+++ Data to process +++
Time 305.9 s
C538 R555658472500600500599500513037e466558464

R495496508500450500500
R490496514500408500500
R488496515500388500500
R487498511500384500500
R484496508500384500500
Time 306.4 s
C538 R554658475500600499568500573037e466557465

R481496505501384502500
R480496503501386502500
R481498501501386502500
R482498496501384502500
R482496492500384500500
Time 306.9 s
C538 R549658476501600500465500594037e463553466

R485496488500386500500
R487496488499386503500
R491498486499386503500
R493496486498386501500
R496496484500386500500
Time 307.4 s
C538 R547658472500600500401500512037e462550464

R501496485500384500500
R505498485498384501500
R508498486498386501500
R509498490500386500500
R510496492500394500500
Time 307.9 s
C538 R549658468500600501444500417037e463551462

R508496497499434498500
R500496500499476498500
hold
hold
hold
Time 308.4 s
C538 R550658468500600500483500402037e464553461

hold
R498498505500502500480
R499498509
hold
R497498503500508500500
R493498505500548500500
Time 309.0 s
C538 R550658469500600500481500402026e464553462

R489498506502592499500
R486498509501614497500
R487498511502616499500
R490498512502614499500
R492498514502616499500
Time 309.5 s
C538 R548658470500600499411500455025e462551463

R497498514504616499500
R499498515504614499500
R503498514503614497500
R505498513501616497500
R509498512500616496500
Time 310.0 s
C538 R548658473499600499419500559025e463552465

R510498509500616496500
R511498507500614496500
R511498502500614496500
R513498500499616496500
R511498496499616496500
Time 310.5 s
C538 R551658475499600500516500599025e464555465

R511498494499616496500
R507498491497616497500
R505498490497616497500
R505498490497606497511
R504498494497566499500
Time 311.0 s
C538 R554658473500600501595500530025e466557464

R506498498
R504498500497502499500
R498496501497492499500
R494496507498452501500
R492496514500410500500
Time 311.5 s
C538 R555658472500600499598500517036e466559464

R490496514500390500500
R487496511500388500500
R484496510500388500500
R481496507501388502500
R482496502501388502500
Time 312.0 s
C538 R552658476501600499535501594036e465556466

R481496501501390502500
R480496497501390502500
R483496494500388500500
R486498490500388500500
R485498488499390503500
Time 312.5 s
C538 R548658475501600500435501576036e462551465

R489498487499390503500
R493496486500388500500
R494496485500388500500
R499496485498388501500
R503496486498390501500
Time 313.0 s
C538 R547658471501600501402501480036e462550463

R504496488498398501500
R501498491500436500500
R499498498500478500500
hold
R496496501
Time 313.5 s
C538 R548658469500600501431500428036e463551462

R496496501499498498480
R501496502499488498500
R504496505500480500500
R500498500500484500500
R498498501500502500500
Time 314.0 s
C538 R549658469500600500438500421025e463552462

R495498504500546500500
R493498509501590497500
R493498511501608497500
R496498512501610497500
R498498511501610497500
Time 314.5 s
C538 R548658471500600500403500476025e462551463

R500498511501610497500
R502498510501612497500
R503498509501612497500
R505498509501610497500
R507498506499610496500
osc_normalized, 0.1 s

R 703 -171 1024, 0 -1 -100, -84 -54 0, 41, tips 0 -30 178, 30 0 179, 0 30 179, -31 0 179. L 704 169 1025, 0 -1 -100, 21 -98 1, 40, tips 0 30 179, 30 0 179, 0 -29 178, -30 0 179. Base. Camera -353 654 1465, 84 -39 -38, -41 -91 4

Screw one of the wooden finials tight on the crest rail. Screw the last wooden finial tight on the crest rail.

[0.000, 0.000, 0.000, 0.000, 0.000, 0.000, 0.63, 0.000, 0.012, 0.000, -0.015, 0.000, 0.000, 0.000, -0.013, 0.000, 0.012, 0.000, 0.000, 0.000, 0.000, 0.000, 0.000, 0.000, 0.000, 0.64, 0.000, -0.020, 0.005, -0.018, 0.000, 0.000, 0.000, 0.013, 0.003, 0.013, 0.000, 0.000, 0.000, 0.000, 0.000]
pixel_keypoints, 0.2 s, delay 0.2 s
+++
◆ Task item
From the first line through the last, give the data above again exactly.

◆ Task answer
Time 305.9 s
C538 R555658472500600500599500513037e466558464

R495496508500450500500
R490496514500408500500
R488496515500388500500
R487498511500384500500
R484496508500384500500
Time 306.4 s
C538 R554658475500600499568500573037e466557465

R481496505501384502500
R480496503501386502500
R481498501501386502500
R482498496501384502500
R482496492500384500500
Time 306.9 s
C538 R549658476501600500465500594037e463553466

R485496488500386500500
R487496488499386503500
R491498486499386503500
R493496486498386501500
R496496484500386500500
Time 307.4 s
C538 R547658472500600500401500512037e462550464

R501496485500384500500
R505498485498384501500
R508498486498386501500
R509498490500386500500
R510496492500394500500
Time 307.9 s
C538 R549658468500600501444500417037e463551462

R508496497499434498500
R500496500499476498500
hold
hold
hold
Time 308.4 s
C538 R550658468500600500483500402037e464553461

hold
R498498505500502500480
R499498509
hold
R497498503500508500500
R493498505500548500500
Time 309.0 s
C538 R550658469500600500481500402026e464553462

R489498506502592499500
R486498509501614497500
R487498511502616499500
R490498512502614499500
R492498514502616499500
Time 309.5 s
C538 R548658470500600499411500455025e462551463

R497498514504616499500
R499498515504614499500
R503498514503614497500
R505498513501616497500
R509498512500616496500
Time 310.0 s
C538 R548658473499600499419500559025e463552465

R510498509500616496500
R511498507500614496500
R511498502500614496500
R513498500499616496500
R511498496499616496500
Time 310.5 s
C538 R551658475499600500516500599025e464555465

R511498494499616496500
R507498491497616497500
R505498490497616497500
R505498490497606497511
R504498494497566499500
Time 311.0 s
C538 R554658473500600501595500530025e466557464

R506498498
R504498500497502499500
R498496501497492499500
R494496507498452501500
R492496514500410500500
Time 311.5 s
C538 R555658472500600499598500517036e466559464

R490496514500390500500
R487496511500388500500
R484496510500388500500
R481496507501388502500
R482496502501388502500
Time 312.0 s
C538 R552658476501600499535501594036e465556466

R481496501501390502500
R480496497501390502500
R483496494500388500500
R486498490500388500500
R485498488499390503500
Time 312.5 s
C538 R548658475501600500435501576036e462551465

R489498487499390503500
R493496486500388500500
R494496485500388500500
R499496485498388501500
R503496486498390501500
Time 313.0 s
C538 R547658471501600501402501480036e462550463

R504496488498398501500
R501498491500436500500
R499498498500478500500
hold
R496496501
Time 313.5 s
C538 R548658469500600501431500428036e463551462

R496496501499498498480
R501496502499488498500
R504496505500480500500
R500498500500484500500
R498498501500502500500
Time 314.0 s
C538 R549658469500600500438500421025e463552462

R495498504500546500500
R493498509501590497500
R493498511501608497500
R496498512501610497500
R498498511501610497500
Time 314.5 s
C538 R548658471500600500403500476025e462551463

R500498511501610497500
R502498510501612497500
R503498509501612497500
R505498509501610497500
R507498506499610496500
osc_normalized, 0.1 s

R 703 -171 1024, 0 -1 -100, -84 -54 0, 41, tips 0 -30 178, 30 0 179, 0 30 179, -31 0 179. L 704 169 1025, 0 -1 -100, 21 -98 1, 40, tips 0 30 179, 30 0 179, 0 -29 178, -30 0 179. Base. Camera -353 654 1465, 84 -39 -38, -41 -91 4

Screw one of the wooden finials tight on the crest rail. Screw the last wooden finial tight on the crest rail.

[0.000, 0.000, 0.000, 0.000, 0.000, 0.000, 0.63, 0.000, 0.012, 0.000, -0.015, 0.000, 0.000, 0.000, -0.013, 0.000, 0.012, 0.000, 0.000, 0.000, 0.000, 0.000, 0.000, 0.000, 0.000, 0.64, 0.000, -0.020, 0.005, -0.018, 0.000, 0.000, 0.000, 0.013, 0.003, 0.013, 0.000, 0.000, 0.000, 0.000, 0.000]
pixel_keypoints, 0.2 s, delay 0.2 s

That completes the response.